RNA initiation catalyzed by HCV NS5B. Primer-independent RNA synthesis reactions were performed using NS5B-540H or NS5B-570H with poly(U) as the template and [α-³²P]ATP as the substrate as described in Materials and Methods. At the time point specified, an aliquot of the reaction mix was taken out and subjected to quantitative filter binding and scintillation counting.

FIG. 9.

Effect of synthetic C-terminal peptides on HCV polymerase activity. Amino acid sequences of the peptides used for this study are shown at the top.
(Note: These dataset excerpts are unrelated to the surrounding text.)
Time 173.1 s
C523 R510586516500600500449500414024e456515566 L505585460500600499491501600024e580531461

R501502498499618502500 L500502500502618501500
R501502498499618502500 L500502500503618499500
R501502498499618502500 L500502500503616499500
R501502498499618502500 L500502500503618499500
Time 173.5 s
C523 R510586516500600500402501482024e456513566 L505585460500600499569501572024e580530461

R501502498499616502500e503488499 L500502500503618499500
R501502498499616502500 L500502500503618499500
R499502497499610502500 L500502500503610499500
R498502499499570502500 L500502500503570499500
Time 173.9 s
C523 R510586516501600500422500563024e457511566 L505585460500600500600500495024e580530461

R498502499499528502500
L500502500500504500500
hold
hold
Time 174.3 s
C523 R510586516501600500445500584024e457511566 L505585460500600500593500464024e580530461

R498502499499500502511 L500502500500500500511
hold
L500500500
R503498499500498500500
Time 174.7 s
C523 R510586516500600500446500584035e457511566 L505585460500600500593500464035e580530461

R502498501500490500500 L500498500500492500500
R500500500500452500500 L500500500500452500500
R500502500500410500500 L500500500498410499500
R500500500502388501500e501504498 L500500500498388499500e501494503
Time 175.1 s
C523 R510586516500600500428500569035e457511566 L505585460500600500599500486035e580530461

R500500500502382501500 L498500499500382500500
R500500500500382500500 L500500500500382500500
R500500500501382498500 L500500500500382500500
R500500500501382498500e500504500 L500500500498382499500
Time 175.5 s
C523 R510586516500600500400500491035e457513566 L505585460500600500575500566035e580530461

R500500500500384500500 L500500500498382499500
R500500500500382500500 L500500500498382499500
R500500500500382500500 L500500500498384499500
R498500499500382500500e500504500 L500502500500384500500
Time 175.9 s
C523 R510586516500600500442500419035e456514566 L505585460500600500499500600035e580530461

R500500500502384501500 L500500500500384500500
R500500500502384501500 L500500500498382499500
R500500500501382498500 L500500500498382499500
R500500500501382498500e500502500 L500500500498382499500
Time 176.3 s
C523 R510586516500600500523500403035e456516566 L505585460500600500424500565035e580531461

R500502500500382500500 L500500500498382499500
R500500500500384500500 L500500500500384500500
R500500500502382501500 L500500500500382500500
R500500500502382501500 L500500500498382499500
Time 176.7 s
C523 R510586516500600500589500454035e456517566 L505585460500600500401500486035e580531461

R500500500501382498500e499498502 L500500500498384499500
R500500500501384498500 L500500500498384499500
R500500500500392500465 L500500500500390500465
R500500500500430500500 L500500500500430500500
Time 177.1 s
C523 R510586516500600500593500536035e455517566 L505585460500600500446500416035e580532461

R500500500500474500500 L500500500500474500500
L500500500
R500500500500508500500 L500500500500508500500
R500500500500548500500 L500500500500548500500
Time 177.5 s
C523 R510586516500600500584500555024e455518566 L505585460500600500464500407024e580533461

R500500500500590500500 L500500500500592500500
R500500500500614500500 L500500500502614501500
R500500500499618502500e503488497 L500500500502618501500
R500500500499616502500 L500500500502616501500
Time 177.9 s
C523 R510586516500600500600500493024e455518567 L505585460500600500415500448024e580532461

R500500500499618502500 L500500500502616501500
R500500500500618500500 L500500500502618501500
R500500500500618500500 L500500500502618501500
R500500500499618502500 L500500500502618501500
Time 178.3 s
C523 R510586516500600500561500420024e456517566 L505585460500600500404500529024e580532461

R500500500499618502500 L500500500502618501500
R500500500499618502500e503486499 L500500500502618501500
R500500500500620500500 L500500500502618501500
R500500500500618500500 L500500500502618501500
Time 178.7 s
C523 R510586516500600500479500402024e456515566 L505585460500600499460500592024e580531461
Below are shown the results of the primer-dependent RNA synthesis reactions of NS5B-540H that were performed using poly(A) as the template and [α-³²P]UTP as the substrate in the presence of different peptides. Shown is the percent inhibition of NS5B-540H activity at different concentrations of individual peptides: C_545/570 (•), A4C_545/570 (▪), and C_545/559 (▴).

FIG. 10.

Sequence alignment of viral RNA polymerases. Amino acid residues of the listed viral polymerase were aligned to the center of the nucleotide/metal-binding site (solid box). For most polymerases listed, the nucleotide/metal-binding site is referred as the -GDD- motif. The C-terminal regulatory motif found in HCV NS5B and related viruses is highlighted (hatched box).